What’s new: Papers Without Code maintains a directory of AI systems that researchers tried but failed to reproduce. The site (the name of which is a play on the indispensable Papers With Code), aims to save researchers time wasted trying to replicate results published with insufficient technical detail.

How it works: Users can submit a link to a paper, a link to their attempt to reproduce it, and an explanation of why their effort failed.

  • After reviewing the links, the site’s administrators contact the original authors and request data, code, and pointers necessary to reproduce their work. If the authors don’t reply or provide insufficient information, the administrators add the paper to a public list.
  • To date, the website has received more than 10 submissions, six of which have been posted. Two authors have uploaded their code. Once a paper passes muster, its author is encouraged to post it to Papers With Code, which documents 40,000 replicated computer science studies.
  • The researcher behind Papers Without Code, who goes by the user name ContributionSecure14 on Reddit, started the website after wasting a week trying to replicate a machine learning study.
    They advise authors who can’t release their code, data, or infrastructure for proprietary reasons to work directly with others trying to replicate their efforts. “There’s no point in publishing the paper in the public domain if others cannot build off it,” they told TechTalks.

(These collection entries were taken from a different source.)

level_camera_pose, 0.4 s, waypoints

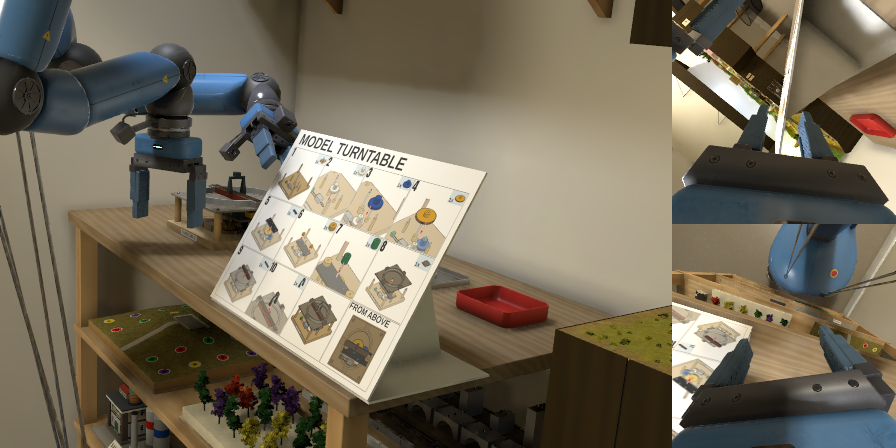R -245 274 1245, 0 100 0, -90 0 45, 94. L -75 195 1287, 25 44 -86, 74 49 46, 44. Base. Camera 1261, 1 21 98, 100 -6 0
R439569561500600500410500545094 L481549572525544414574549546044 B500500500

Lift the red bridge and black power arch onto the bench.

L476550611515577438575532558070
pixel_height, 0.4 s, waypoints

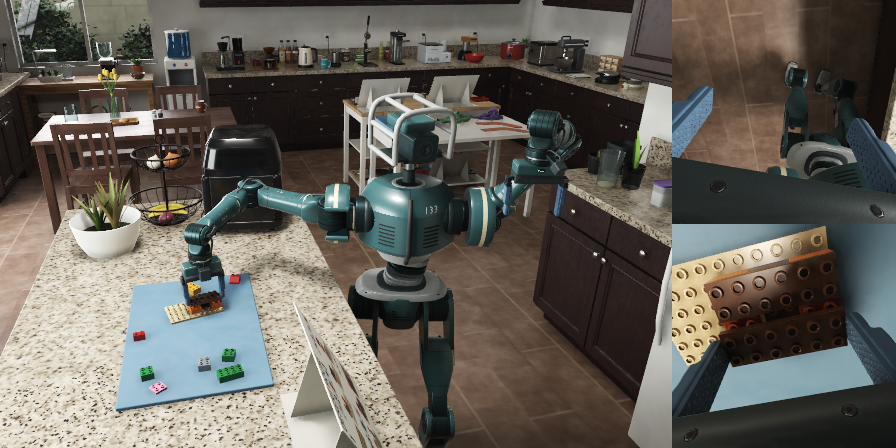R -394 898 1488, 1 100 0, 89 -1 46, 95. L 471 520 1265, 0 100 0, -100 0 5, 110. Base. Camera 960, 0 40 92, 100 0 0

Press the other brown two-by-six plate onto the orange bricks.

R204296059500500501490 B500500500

Behind the news: Google engineer Pete Warden proclaimed a “machine learning reproducibility crisis” in 2018. Since then the issue has emerged as a widespread concern.

  • Last year, 31 researchers criticized the lack of technical detail in a Google paper that describes a cancer system that purportedly outperformed human doctors.
  • One of that paper’s coauthors, Joelle Pineau of McGill University and Facebook, worked with NeurIPS to ensure that papers submitted to the conference come with working code and data. She also published a Machine Learning Reproducibility Checklist.
  • Rescience C is a peer-reviewed journal that publishes replication efforts of computer science papers.

Why it matters: Reproducibility is an essential part of science, and AI is one of many fields facing a so-called replication crisis brought on by growing numbers of papers that report unreliable results.

We’re thinking: While we applaud the spirit of this effort, without a transparent review process and a public list of reviewers, it could be used to demean researchers unfairly. We urge other research venues and institutions to take up the cause.